Hello, I am using the INA851 in a 0.4 overall gain, that is Gout = 0.2 and Gin = 2. I am looking for the gain error of this configuration.

The datasheet states:

- gain error is +/- 0.1% with G = 0.2. I am assuming that this is mainly the accuracy of the second stage when set in a G = 0.2 (that is G02+ and G02- connected to their respective OUT).
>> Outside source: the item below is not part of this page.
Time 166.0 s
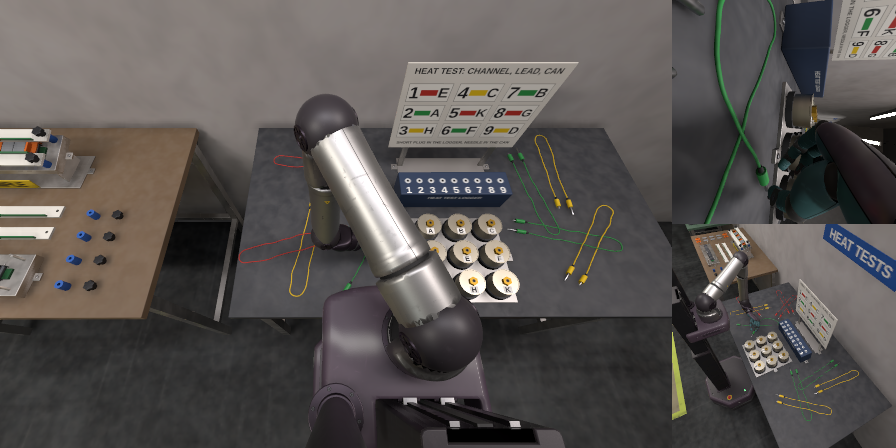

- gain error is +/-0.02% with G = 1. That looks like the combined accuracy of the two stages in their ideal (best accuracy) configuration

First, I was expecting the 1.25K embedded resistors to precisely match the 5K ones, and when configured in G=0.2 the accuracy would not degrade that much, that is from +/-0.02% to +/-0.2% (one magnitude). Is there something I am missing here ?

Then finally

- gain error is +/-0.2% with G > 10. That would be mainly the accuracy of the first stage with a perfect RG connected and Gout = 1.

For the sake of this discussion, let's assume I have Gout = 0.2 and Gin = 10 (yes I know, there is a better combination), then is the overall accuracy computed by adding 0.1% for Gout and 0.2% for GIn, that is 0.3% total ? (not e that knowing that the overall part performance is 0.02%, I neglect combined effects between Gin and Gout).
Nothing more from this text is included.